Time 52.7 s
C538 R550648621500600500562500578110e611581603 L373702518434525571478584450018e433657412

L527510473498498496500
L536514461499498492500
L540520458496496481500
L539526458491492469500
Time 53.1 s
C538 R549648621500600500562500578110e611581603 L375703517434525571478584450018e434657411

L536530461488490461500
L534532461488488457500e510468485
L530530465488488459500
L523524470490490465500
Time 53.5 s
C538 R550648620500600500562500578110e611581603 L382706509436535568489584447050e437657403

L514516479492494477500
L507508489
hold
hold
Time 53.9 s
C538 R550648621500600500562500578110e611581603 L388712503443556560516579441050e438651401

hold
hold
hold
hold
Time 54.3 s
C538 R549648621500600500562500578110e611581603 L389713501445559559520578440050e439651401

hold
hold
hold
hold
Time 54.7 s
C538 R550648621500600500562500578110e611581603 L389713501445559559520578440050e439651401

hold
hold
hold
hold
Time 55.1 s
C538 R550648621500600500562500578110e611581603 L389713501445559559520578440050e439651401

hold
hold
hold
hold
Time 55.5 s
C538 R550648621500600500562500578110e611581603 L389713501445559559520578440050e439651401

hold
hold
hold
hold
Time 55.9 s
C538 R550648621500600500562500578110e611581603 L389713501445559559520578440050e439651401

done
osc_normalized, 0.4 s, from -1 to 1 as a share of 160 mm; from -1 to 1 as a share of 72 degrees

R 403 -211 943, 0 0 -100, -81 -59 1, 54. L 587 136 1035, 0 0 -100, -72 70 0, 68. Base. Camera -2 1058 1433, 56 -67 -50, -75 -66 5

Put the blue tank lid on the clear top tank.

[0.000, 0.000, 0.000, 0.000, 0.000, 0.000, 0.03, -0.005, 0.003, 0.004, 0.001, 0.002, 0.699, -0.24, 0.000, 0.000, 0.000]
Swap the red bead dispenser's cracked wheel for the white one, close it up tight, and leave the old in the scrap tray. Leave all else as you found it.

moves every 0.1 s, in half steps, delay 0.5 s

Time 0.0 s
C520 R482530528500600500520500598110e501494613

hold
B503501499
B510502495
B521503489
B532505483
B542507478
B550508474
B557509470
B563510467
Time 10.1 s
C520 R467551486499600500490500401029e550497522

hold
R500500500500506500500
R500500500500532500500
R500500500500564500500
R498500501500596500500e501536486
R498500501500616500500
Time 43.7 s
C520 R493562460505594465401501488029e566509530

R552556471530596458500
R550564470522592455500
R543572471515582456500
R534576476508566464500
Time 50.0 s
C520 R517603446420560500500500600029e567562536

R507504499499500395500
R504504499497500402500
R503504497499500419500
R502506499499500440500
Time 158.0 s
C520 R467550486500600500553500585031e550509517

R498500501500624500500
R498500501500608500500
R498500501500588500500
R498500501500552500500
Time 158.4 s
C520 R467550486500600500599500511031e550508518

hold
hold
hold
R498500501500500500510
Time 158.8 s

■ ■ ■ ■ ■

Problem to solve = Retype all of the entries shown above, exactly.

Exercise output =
Time 52.7 s
C538 R550648621500600500562500578110e611581603 L373702518434525571478584450018e433657412

L527510473498498496500
L536514461499498492500
L540520458496496481500
L539526458491492469500
Time 53.1 s
C538 R549648621500600500562500578110e611581603 L375703517434525571478584450018e434657411

L536530461488490461500
L534532461488488457500e510468485
L530530465488488459500
L523524470490490465500
Time 53.5 s
C538 R550648620500600500562500578110e611581603 L382706509436535568489584447050e437657403

L514516479492494477500
L507508489
hold
hold
Time 53.9 s
C538 R550648621500600500562500578110e611581603 L388712503443556560516579441050e438651401

hold
hold
hold
hold
Time 54.3 s
C538 R549648621500600500562500578110e611581603 L389713501445559559520578440050e439651401

hold
hold
hold
hold
Time 54.7 s
C538 R550648621500600500562500578110e611581603 L389713501445559559520578440050e439651401

hold
hold
hold
hold
Time 55.1 s
C538 R550648621500600500562500578110e611581603 L389713501445559559520578440050e439651401

hold
hold
hold
hold
Time 55.5 s
C538 R550648621500600500562500578110e611581603 L389713501445559559520578440050e439651401

hold
hold
hold
hold
Time 55.9 s
C538 R550648621500600500562500578110e611581603 L389713501445559559520578440050e439651401

done
osc_normalized, 0.4 s, from -1 to 1 as a share of 160 mm; from -1 to 1 as a share of 72 degrees

R 403 -211 943, 0 0 -100, -81 -59 1, 54. L 587 136 1035, 0 0 -100, -72 70 0, 68. Base. Camera -2 1058 1433, 56 -67 -50, -75 -66 5

Put the blue tank lid on the clear top tank.

[0.000, 0.000, 0.000, 0.000, 0.000, 0.000, 0.03, -0.005, 0.003, 0.004, 0.001, 0.002, 0.699, -0.24, 0.000, 0.000, 0.000]
Swap the red bead dispenser's cracked wheel for the white one, close it up tight, and leave the old in the scrap tray. Leave all else as you found it.

moves every 0.1 s, in half steps, delay 0.5 s

Time 0.0 s
C520 R482530528500600500520500598110e501494613

hold
B503501499
B510502495
B521503489
B532505483
B542507478
B550508474
B557509470
B563510467
Time 10.1 s
C520 R467551486499600500490500401029e550497522

hold
R500500500500506500500
R500500500500532500500
R500500500500564500500
R498500501500596500500e501536486
R498500501500616500500
Time 43.7 s
C520 R493562460505594465401501488029e566509530

R552556471530596458500
R550564470522592455500
R543572471515582456500
R534576476508566464500
Time 50.0 s
C520 R517603446420560500500500600029e567562536

R507504499499500395500
R504504499497500402500
R503504497499500419500
R502506499499500440500
Time 158.0 s
C520 R467550486500600500553500585031e550509517

R498500501500624500500
R498500501500608500500
R498500501500588500500
R498500501500552500500
Time 158.4 s
C520 R467550486500600500599500511031e550508518

hold
hold
hold
R498500501500500500510
Time 158.8 s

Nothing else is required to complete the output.